Capture du rapport de McKinsey & Company sur le métaverse.
Capture du rapport de McKinsey & Company sur le métaverse.

Quels sont les principaux enseignements de votre nouvelle étude ?

Notre étude révèle dans un premier temps que 59% des consommateurs sont excités à l’idée d’une transition de leurs activités quotidiennes vers le métaverse. De la même manière, 57% des entreprises sensibles à cette nouvelle technologie se disent prêtes à l’adopter.

Le métaverse est d’abord destiné à attirer le grand public – notamment par le jeu et le divertissement – mais nous sommes en voie d’une démocratisation plus large. À l’avenir, il existera plusieurs points d’entrée à mesure que l’interopérabilité gagnera en maturité. Si bien que de nouveaux cas d’usage vont émerger notamment dans le cadre professionnel ou encore l’e-learning.

 


Eric Hazan : Dans un contexte d’émergence d’une nouvelle technologie, nous assistons toujours à une phase de “hype”, puis de rationalisation et enfin de décollage. Certains usages vont exploser quand d’autres vont probablement s’éteindre


 

Défendez-vous un idéal de décentralisation pour parvenir à cette forme d’interopérabilité ?

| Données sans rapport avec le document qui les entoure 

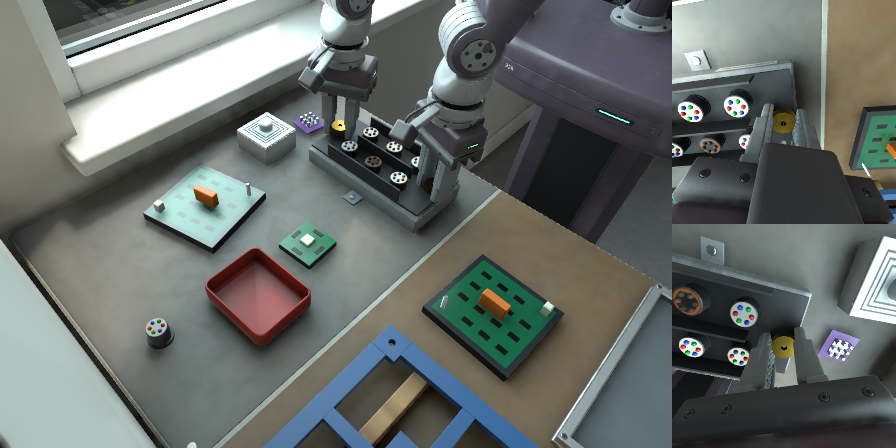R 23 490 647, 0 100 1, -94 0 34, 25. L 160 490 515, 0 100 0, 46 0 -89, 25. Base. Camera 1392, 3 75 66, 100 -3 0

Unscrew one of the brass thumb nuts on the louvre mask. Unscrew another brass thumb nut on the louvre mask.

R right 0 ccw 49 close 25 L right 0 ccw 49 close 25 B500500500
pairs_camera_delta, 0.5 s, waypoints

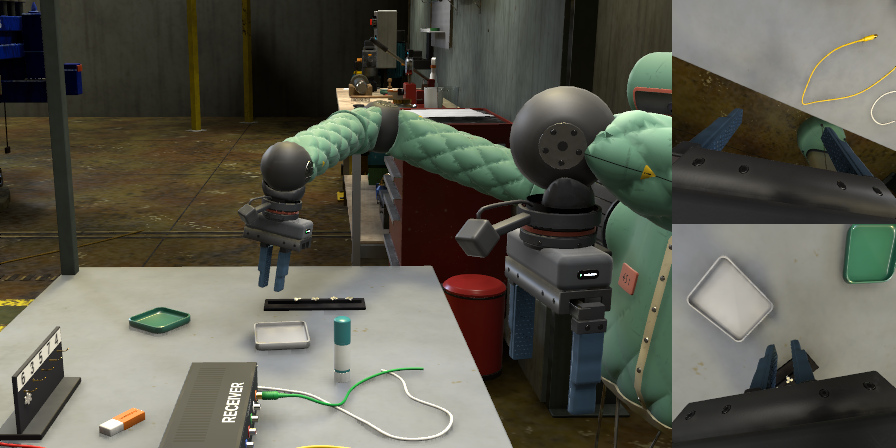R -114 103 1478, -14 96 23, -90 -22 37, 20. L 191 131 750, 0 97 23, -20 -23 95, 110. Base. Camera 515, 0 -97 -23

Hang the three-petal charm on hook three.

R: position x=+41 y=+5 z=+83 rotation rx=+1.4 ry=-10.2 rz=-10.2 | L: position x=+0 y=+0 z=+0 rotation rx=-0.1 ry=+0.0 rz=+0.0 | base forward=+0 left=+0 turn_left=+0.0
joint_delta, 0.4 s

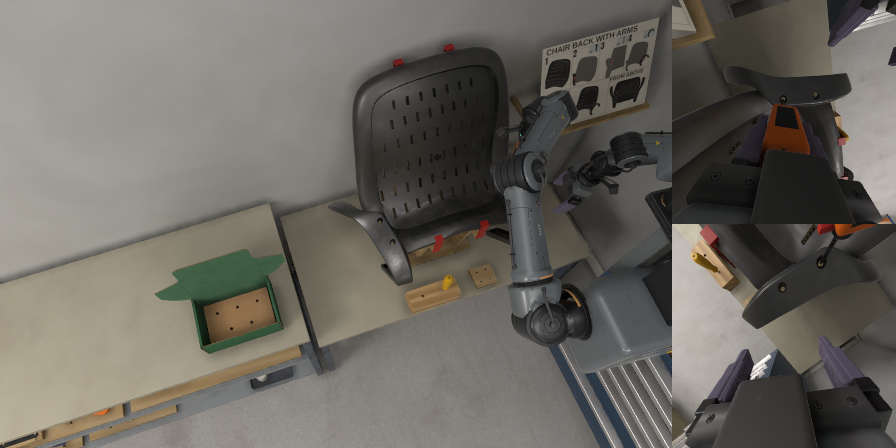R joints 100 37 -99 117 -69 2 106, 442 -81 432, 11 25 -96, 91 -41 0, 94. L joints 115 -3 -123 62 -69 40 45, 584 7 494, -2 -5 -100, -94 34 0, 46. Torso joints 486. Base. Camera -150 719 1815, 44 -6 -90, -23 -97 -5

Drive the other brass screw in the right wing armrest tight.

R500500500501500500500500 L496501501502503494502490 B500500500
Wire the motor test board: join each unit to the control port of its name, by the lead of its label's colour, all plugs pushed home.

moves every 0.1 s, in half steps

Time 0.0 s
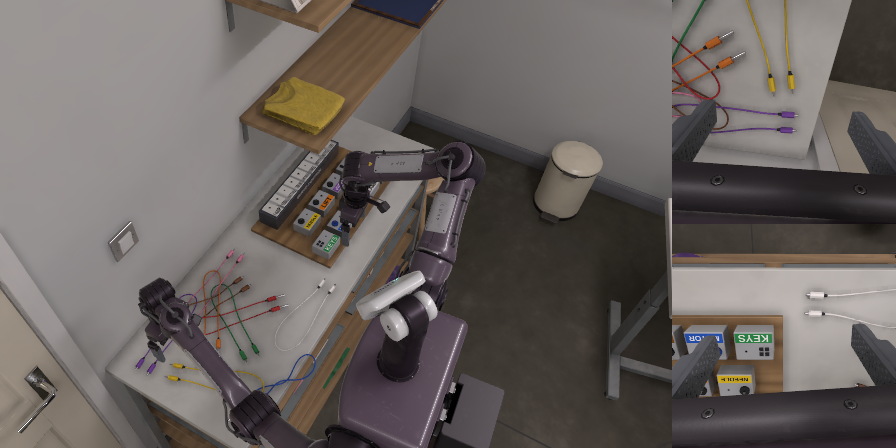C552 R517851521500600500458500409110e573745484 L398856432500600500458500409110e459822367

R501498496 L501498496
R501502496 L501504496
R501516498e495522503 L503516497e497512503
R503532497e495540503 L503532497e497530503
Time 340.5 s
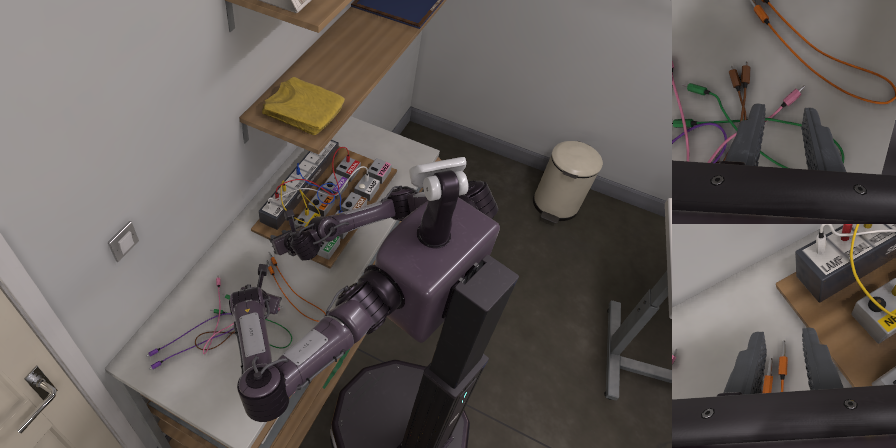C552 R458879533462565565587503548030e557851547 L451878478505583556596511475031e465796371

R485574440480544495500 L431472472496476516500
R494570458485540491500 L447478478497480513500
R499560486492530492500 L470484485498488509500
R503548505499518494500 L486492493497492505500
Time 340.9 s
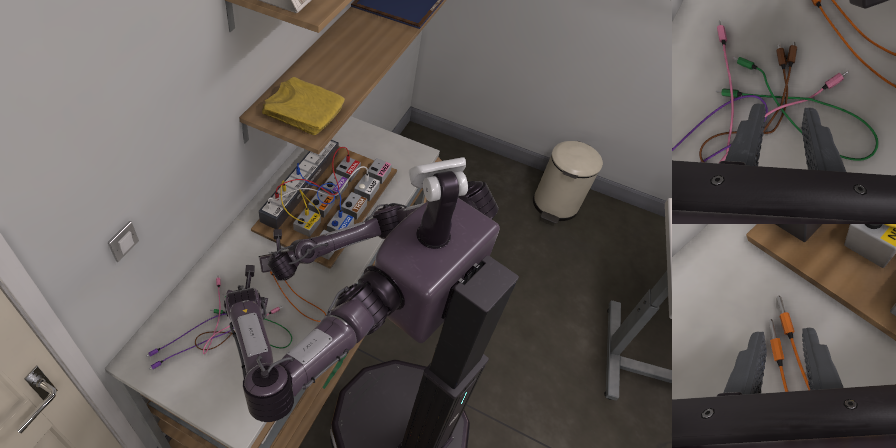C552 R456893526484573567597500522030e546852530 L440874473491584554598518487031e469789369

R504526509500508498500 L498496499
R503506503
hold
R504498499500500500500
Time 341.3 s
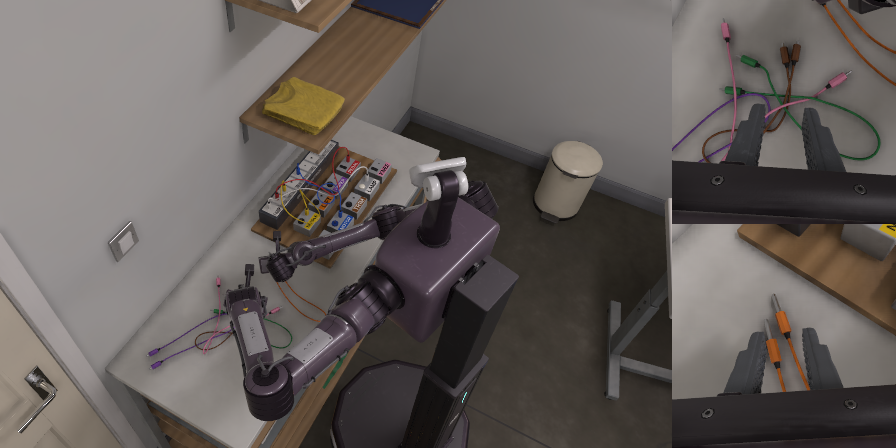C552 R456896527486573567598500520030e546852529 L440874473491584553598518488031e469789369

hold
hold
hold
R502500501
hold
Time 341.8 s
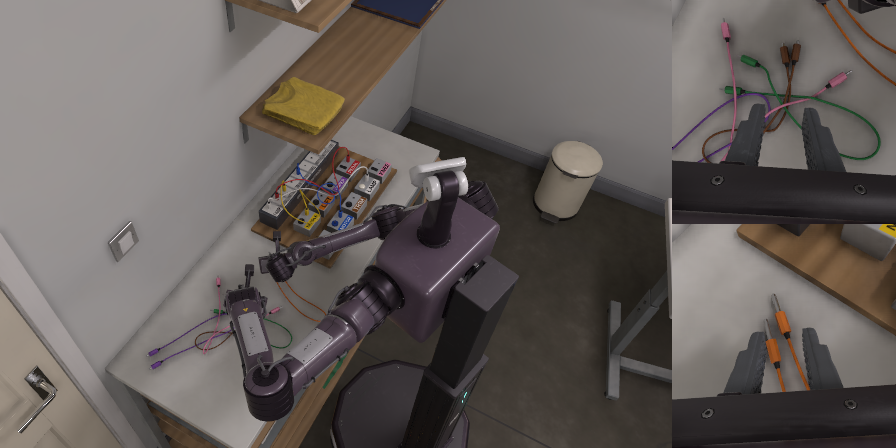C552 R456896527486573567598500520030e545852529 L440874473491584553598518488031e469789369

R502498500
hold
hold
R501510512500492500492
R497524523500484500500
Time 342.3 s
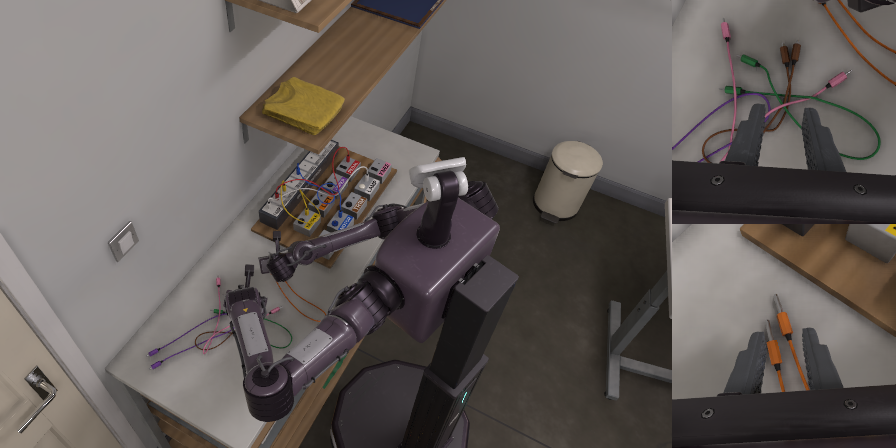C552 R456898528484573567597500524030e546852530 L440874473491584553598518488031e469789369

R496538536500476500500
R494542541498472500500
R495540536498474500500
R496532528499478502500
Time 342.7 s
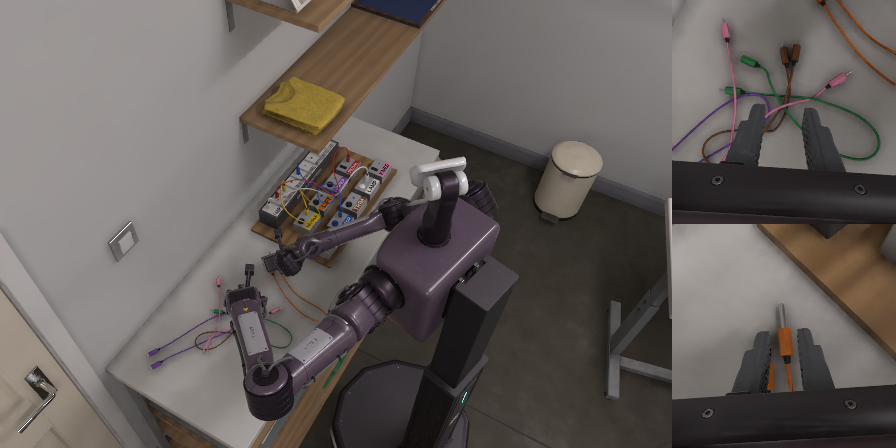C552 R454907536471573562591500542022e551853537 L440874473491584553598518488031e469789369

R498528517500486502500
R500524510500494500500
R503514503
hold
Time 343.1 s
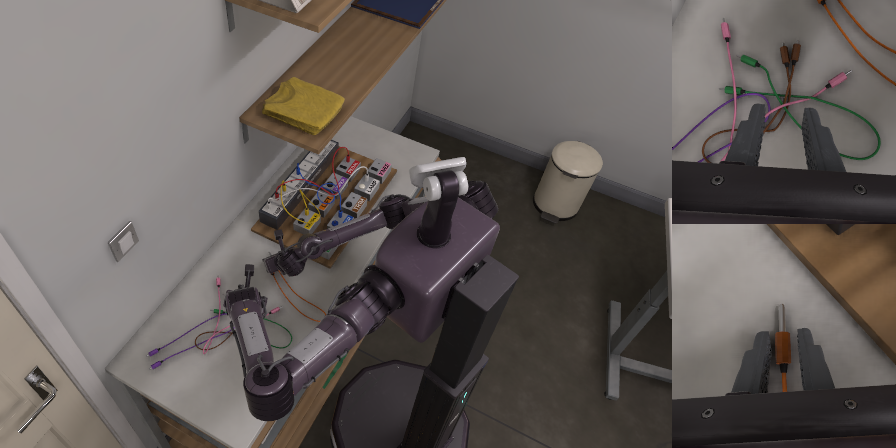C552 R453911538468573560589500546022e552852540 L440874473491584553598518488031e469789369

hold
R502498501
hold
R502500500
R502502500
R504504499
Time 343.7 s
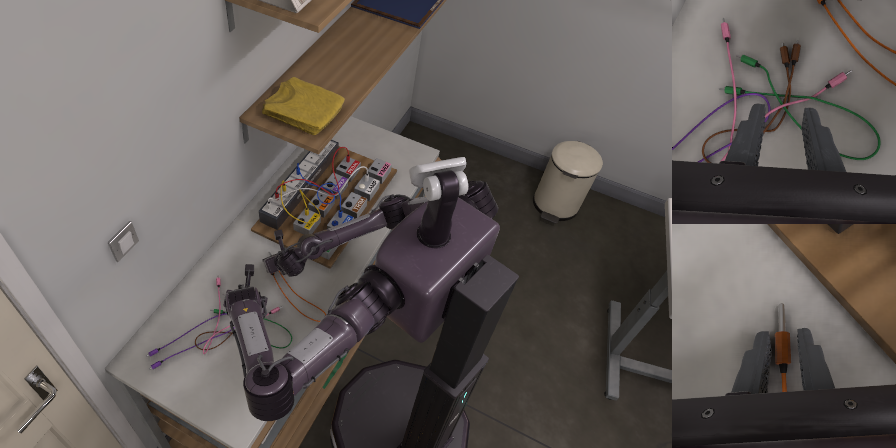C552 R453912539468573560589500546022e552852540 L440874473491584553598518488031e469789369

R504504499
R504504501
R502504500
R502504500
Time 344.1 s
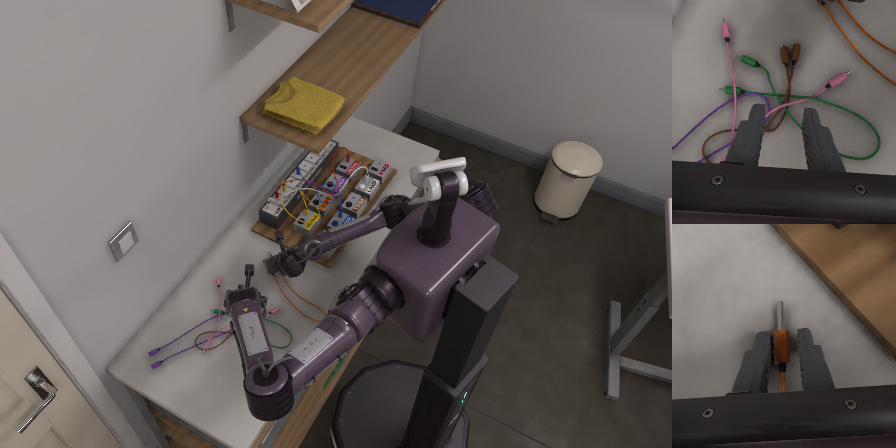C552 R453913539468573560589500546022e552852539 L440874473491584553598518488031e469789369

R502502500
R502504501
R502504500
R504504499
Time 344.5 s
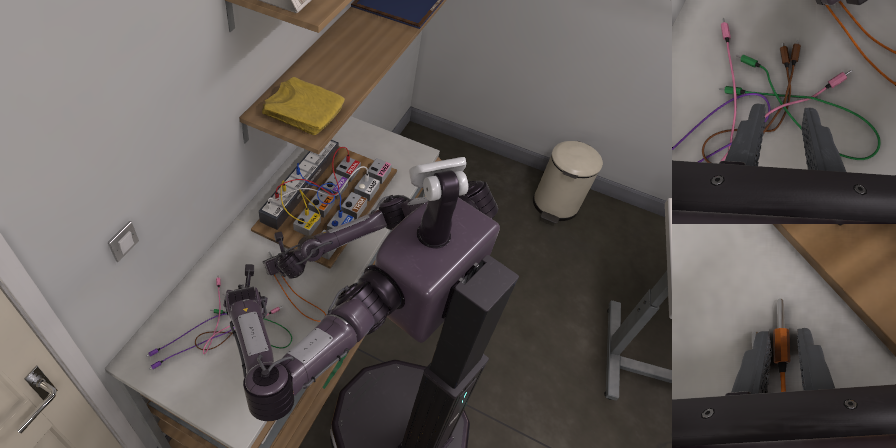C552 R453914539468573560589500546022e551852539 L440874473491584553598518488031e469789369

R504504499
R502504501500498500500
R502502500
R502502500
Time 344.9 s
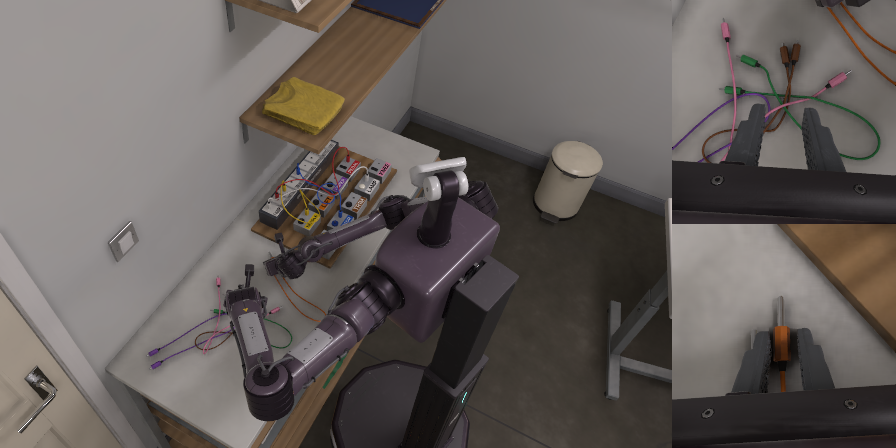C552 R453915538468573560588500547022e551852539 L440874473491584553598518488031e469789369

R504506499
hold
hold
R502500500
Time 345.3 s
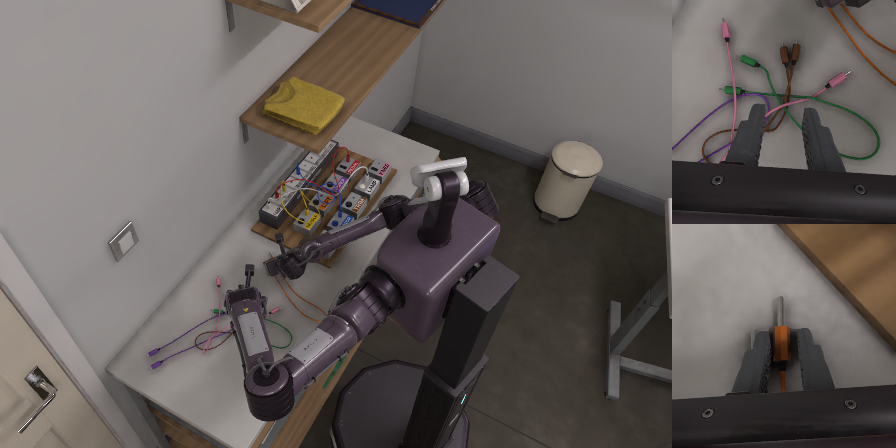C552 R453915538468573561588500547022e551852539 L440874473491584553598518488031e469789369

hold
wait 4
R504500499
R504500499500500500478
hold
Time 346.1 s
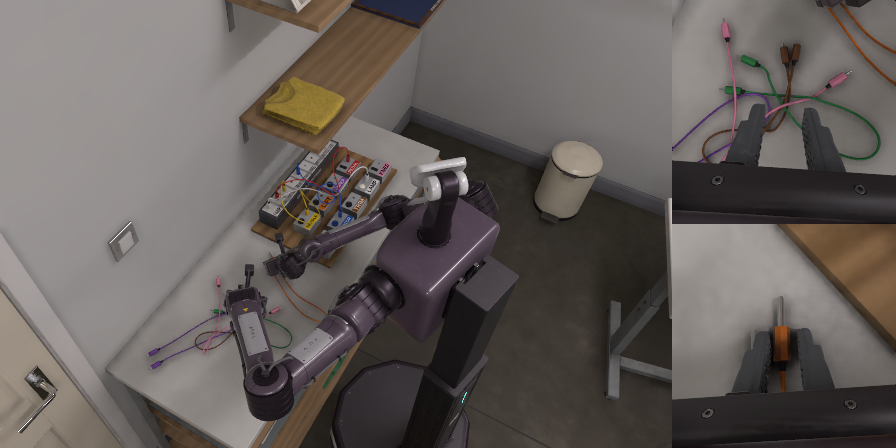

Nous ne sommes pas là pour prendre parti mais il est vrai que l’interopérabilité nous permettrait de mieux analyser le phénomène. Meta va investir plus de 10 milliards de dollars dans les prochaines années mais cela reste toujours moins de 10% de ce qui a déjà été investi dans le secteur au premier semestre 2022. De manière générale, de nombreuses entreprises s’y intéressent : 57% d’entre elles testent déjà des cas d’usage dans le métaverse et 25% estiment que cela représentera 15% de leur chiffre d’affaires d’ici 5 ans.

Est-ce que le métaverse signe pour vous la fin des canaux physiques de vente ?

Je ne pense pas que cela signe la fin du canal physique de vente et c’était déjà ce qu’annonçait la révolution e-commerce. En revanche, cela permettra sans aucun doute de délivrer une expérience plus fluide et de manière omnicanale. Je crois que le métaverse sera davantage placé sous le signe de l’hybridation, à l’image des lunettes connectées qui nous permettront de voir à la fois le réel et le virtuel.

Il s’agira d’un canal complémentaire de vente, de communication ou de marketing et je pense que la majeure partie du public le considère comme une opportunité plutôt qu’une menace. Nous sommes déjà dans un monde où le digital existe et a un impact dans le monde physique. Ces deux mondes resteront toujours complémentaires.

Bernard Arnault a récemment déclaré : « Nous ne sommes pas intéressés à vendre des baskets virtuelles à 10 euros. Nous ne sommes pas là pour ça », tout en faisant référence aux déboires spéculatifs qui ont contribué à l’éclatement de la bulle internet des années 2000. Qu’en pensez-vous ?

Dans un contexte d’émergence d’une nouvelle technologie, nous assistons toujours à une phase de “hype”, puis de rationalisation et enfin de décollage. Certains usages vont exploser quand d’autres vont probablement s’éteindre. Encore une fois, il est tout à fait admis d’être sceptique mais à mon sens être réticent à l’idée de tester, c’est ne pas être sur la ligne de départ au même niveau que les autres.

Je pense que le point de basculement arrivera d’ici deux ou trois ans car nous sommes encore en phase de test. Mais de toute manière, il faut bien garder en tête qu’au moment de la bulle Internet, beaucoup s’en sont détournés et ceux qui ont continué d’y croire ont effectivement mieux résisté à la vague Web 1.0 notamment en matière d’e-commerce.

Il existe encore plein d’usages qu’on imagine pas : des constructeurs d’avion sont en train de tester de la maintenance dans le métaverse et même les acteurs du bâtiment s’y mettent aussi pour optimiser leurs propres processus. Tout cela ressemble grandement aux cas d’usage imaginés au début de l’intelligence artificielle et mon conseil aux entreprises est de se lancer dès maintenant pour se préparer aux évolutions à venir.